Privacy settings have become unnecessarily complicated. “Friend sharing” doesn’t just mean sharing with your friends. It shares with friends of your friends, exposing your data to a large pool of unintended readers. This is only one of several misleading features designed to coddle users into a false sense of security. Facebook is also a haven for viruses and malware because it is an easy place for them to spread. As a recovering Internet marketer, I do not expect Facebook to change their policies and fix these glaring issues. These are a part of its business model.
The service is dangerous to your computer, Facebook does not care about your privacy (rather, lack of privacy is the new social norm) and the service exposes your personal life as part of the status quo.
This blog is my solution. It is named after me, so it should never be too hard to find should I come up in your mind. I have control over the comments posted, I can password protect photo albums, and it’s on my domain so I own all of the content posted here. Best of all, I’m taking ownership over my place in the search results page.
I am also creating an automated solution to post blogs from this site to Facebook for the immediate future. So the fact is that I am stuck on Facebook, in at least a dormant state, until all of you leave too.

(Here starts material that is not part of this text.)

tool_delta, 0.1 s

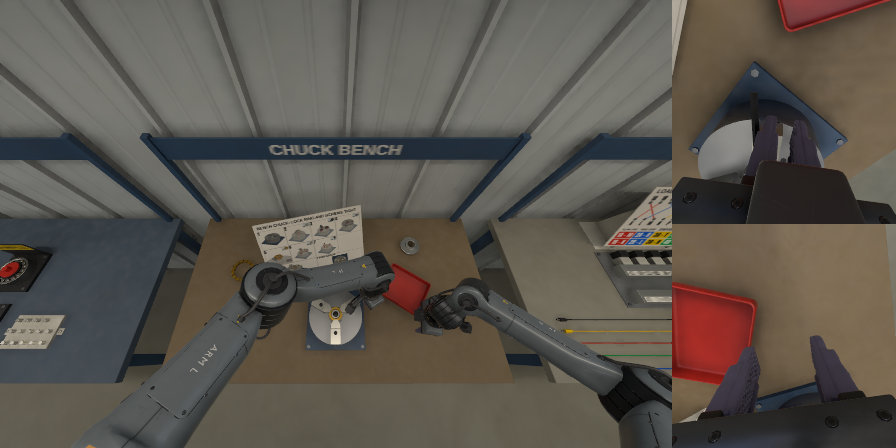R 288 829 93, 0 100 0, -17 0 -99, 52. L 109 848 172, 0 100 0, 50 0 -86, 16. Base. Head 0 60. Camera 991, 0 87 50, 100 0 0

This is the first step I will take toward being more proactive with my information. I also take advantage of private browsing sessions and enable do not track in all of my browsers to make my information more difficult to acquire. I use Duck Duck Go wherever possible, although Google is still the superior search engine in my opinion. I encourage you to explore search engines that do not track your sessions as well.
“Do not track” and private browser sessions are not novelty ideas. These are part of recommendations that the FTC is trying to adopt to protect your rights as an individual. Read up on them.
I don’t think my solution is perfect, and it might not even be the best one. If you have suggestions for me, I’m open to hear them. Hopefully this will start a dialogue amongst friends and family. One about Internet safety.
Nothing to Hide
I’m honestly tired of “nothing to hide.” I believe the people who talk like this think that they have found a magic way to hide themselves from this kind of prying. The fact is you have not. If you believe in this notion, let’s arrange a meeting so that I can go through all of your personal and professional belongings. Be sure to clear a few weeks of your schedule so I can be nice and thorough too. And since you have nothing to hide you won’t mind if I post photos of all of your stuff, give out your address, your phone number, provide open access to your medical records and rifle through the contact book that contains all of the contact data for your family.
This is not even touching upon all of the information that could come to light about your children, because they too have nothing to hide. If you are still comfortable with me airing all of that out, ask yourself about political whistleblowers and individuals in witness protection (whose identities are literally their lifeblood).
Not All Bad
What I will miss most about Facebook is the instant gratification that comes with a “Like” or a comment on a post. I will miss waking up in the morning to new messages from friends and family, but perhaps that will make email more meaningful. I never call people anymore. I’m a writer that never writes emails or letters to people either. Never mind how much time in my life I clear to actually go and visit people. I don’t expect you to come along with me on this journey I’m taking, but know that you can always find me. Right here. Drop me a comment, shoot me an email.